Kalp ve Damar Hastalıkları Uzmanı Prof. Dr. Murat Çaylı da hastayı, “girişimsel kardiyoloji” usulüyle gerçekleştirdikleri ameliyatla tedavi ettiklerini belirtti.
Tam tıkalı damarı açmanın sıkıntı olduğunu vurgulayan Çaylı, şöyle devam etti:
“Bu ana damar tıkalı olduğu için öbür iki damardan kan alıyordu. Öbür damarların kanını da azalttığı için bu kalbin performansını düşürüyordu. Bu türlü durumda uzun vadede kalp işlevinde bozulma meydana gelebiliyor. Ayrıyeten, öbür damarların rastgele birinde oluşacak kalp krizinin hasarı da çok ağır olur. O vakit bir damar tıkandığında iki damar tıkanmış tesiri yapar ve hasta kaybedilebilir. Damarı tam tıkalı hastalar kalp krizi geçirirse mevt oranı çok yüksek olur. Şu anda hastamızın tüm damarları açık ve çalışıyor.”

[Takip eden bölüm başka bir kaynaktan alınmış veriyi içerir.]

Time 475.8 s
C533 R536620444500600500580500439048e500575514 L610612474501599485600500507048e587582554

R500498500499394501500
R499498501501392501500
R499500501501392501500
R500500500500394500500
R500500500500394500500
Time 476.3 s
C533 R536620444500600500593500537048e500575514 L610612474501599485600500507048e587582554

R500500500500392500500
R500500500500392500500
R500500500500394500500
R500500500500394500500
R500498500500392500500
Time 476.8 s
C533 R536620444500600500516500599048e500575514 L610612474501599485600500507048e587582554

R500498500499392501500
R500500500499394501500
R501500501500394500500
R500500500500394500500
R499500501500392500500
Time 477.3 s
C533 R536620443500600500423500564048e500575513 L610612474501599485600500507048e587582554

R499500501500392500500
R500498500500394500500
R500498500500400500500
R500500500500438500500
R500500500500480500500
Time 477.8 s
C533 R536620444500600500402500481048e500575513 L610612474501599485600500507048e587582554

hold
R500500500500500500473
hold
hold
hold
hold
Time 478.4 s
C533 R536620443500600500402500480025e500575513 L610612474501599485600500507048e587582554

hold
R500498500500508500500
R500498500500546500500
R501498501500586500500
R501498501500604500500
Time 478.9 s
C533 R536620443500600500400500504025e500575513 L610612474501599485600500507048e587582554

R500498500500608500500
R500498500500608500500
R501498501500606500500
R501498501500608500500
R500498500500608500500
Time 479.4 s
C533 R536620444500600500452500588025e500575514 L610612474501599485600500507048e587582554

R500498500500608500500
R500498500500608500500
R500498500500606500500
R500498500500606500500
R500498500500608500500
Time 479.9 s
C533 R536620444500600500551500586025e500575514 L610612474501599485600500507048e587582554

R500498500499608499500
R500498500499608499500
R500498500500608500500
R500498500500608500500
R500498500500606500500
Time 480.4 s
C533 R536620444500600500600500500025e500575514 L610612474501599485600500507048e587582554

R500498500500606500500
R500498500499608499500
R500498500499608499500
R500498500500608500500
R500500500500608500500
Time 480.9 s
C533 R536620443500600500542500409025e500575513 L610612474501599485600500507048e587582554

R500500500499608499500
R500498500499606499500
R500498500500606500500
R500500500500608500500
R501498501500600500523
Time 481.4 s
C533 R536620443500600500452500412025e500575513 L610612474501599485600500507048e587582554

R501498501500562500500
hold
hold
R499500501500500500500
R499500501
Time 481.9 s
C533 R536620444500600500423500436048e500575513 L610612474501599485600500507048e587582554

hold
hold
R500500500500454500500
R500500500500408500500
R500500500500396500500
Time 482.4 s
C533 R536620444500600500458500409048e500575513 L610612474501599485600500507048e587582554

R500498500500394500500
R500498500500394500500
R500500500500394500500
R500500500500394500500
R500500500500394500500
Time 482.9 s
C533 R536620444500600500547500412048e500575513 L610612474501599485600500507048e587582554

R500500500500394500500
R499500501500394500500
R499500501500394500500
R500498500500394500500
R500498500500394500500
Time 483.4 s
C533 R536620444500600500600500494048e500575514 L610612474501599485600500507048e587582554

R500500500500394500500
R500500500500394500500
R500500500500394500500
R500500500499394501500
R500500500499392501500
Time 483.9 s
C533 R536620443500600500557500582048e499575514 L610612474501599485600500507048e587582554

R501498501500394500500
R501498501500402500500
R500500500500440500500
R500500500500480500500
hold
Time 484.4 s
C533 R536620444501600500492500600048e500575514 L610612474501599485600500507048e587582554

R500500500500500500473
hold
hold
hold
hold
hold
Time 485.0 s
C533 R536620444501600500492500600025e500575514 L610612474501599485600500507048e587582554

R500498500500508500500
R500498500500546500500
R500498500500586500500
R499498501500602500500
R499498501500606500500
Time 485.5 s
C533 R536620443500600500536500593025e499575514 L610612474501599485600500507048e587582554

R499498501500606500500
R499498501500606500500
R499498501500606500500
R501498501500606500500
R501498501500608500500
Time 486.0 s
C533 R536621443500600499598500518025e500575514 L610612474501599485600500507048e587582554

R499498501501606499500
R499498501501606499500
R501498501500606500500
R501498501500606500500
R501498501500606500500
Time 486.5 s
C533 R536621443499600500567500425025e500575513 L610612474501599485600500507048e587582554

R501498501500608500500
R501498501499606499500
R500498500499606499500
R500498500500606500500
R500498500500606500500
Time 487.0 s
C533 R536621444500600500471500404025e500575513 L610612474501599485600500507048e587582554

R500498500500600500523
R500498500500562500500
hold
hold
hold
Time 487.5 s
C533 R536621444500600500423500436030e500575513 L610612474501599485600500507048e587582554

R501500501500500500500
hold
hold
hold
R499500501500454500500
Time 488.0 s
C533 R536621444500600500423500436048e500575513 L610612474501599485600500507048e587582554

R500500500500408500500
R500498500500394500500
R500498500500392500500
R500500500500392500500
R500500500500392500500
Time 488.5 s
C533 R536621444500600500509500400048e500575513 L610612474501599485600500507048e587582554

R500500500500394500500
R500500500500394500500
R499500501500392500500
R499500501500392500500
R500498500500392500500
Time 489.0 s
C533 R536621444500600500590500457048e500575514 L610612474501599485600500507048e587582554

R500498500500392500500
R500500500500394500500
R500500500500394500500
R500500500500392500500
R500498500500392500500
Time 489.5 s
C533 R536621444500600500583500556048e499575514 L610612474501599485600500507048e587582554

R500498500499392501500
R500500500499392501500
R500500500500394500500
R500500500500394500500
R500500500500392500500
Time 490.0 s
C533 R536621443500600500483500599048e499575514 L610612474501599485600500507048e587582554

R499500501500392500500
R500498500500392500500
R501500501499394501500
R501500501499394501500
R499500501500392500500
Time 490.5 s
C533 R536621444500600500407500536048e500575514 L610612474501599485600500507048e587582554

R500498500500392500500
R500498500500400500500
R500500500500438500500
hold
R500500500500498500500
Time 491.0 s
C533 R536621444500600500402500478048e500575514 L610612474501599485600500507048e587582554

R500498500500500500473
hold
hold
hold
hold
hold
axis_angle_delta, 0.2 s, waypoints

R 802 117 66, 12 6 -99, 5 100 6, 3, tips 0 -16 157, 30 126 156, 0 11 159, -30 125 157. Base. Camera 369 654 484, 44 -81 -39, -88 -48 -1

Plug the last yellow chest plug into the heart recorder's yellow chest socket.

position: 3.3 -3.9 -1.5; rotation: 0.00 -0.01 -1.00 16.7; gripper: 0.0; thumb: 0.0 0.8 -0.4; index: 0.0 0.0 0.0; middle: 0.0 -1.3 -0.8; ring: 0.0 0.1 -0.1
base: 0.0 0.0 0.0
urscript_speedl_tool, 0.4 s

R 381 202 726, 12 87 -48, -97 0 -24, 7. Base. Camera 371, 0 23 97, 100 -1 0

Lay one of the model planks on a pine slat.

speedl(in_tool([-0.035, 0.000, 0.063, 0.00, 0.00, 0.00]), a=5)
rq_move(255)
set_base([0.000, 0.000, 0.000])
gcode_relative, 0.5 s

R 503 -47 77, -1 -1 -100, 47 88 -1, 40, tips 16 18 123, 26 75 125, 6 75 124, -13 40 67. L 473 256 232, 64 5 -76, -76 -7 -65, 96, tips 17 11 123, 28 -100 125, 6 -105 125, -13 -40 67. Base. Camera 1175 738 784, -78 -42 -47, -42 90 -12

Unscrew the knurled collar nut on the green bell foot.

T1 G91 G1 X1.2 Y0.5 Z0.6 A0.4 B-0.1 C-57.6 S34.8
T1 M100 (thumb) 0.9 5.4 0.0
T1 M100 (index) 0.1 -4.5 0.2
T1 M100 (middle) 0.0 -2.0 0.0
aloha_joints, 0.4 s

Çaylı, hastanın durumunun çok iyi olduğunu, olağan hayatını sürdürebileceğini tabir etti.
“Girişimsel kardiyolojinin” başka bir eğitim ve tecrübe gerektiren sıkıntı bir usul olduğunun altını çizen Çaylı, şunları kaydetti:
“Bu, kardiyolojinin en son kısmı ve güç basamağı. Her kardiyoloğun yaptığı bir süreç değil. Bizim süreçlerimiz radyasyon altında oluyor. Bu süreçlerde kurşun yelek giyip ameliyata giriyoruz. O radyasyona maruz kalıyoruz. Kardiyologların birden fazla o radyasyona maruz kalmamak için kısa süreçleri tercih ediyorlar. Bu formda yurt dışından gelen çok hasta oluyor. Bilhassa Arap ülkelerinden Lübnan’dan, Irak’tan hatta Almanya’dan gelenler var. Yurt dışından yılda ortalama 40-50 hasta geliyor.”